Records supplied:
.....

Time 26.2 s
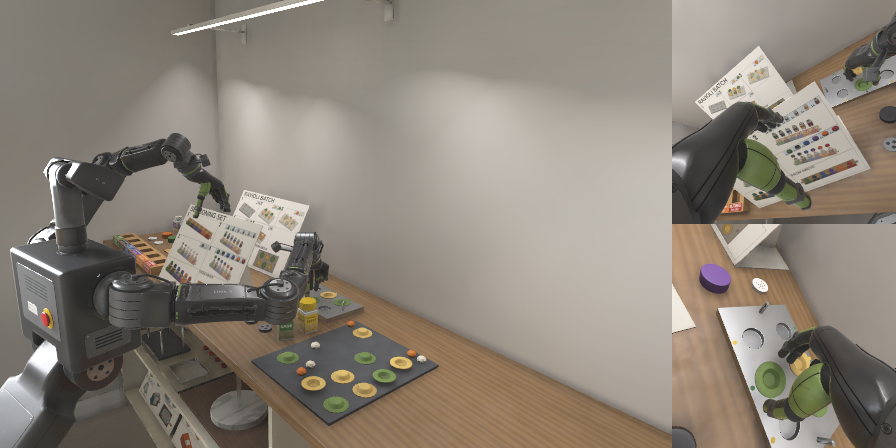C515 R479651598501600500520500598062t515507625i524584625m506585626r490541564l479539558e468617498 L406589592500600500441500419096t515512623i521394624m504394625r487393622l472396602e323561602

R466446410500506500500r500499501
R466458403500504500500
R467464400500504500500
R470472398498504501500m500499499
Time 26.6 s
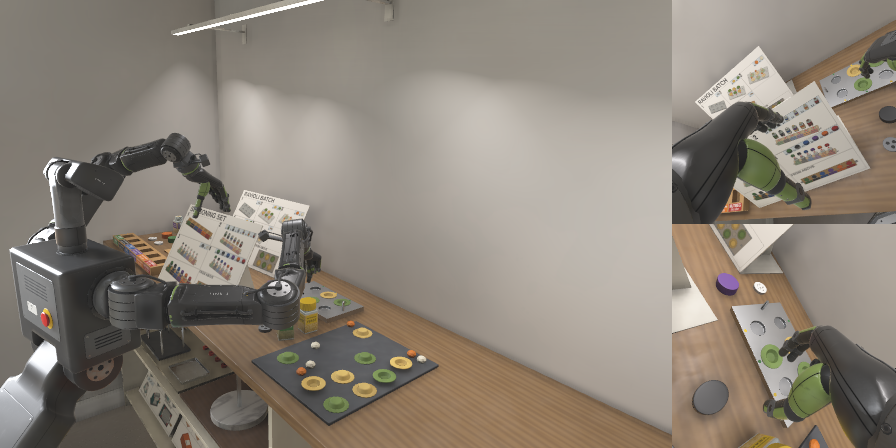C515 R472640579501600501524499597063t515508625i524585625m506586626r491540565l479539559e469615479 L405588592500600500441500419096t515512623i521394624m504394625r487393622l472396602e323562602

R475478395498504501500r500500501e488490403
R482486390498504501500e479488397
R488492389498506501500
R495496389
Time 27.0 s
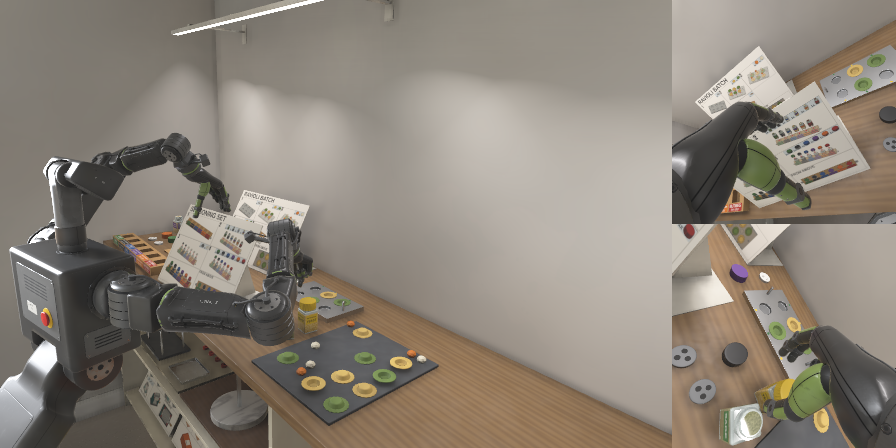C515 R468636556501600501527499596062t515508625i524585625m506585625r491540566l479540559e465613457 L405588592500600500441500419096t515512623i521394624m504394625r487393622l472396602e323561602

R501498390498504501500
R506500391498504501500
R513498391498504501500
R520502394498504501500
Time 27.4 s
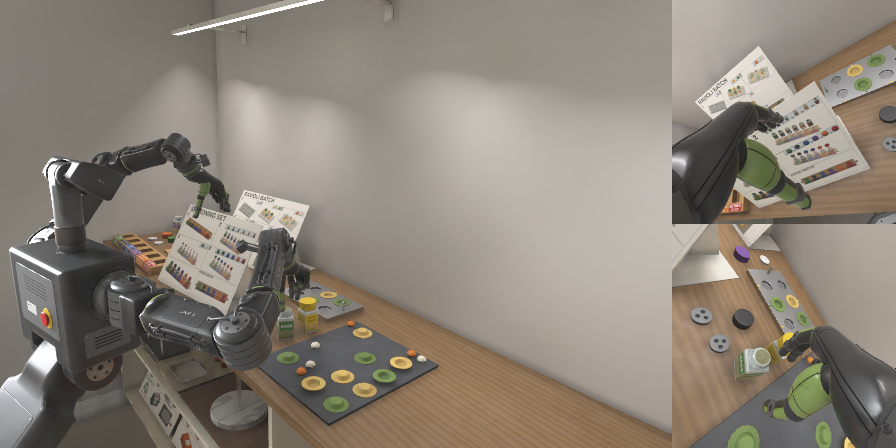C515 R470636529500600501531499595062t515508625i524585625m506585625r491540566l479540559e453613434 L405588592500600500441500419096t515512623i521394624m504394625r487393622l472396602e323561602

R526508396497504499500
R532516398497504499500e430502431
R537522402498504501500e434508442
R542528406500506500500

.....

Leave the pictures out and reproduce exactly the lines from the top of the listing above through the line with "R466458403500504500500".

Time 26.2 s
C515 R479651598501600500520500598062t515507625i524584625m506585626r490541564l479539558e468617498 L406589592500600500441500419096t515512623i521394624m504394625r487393622l472396602e323561602

R466446410500506500500r500499501
R466458403500504500500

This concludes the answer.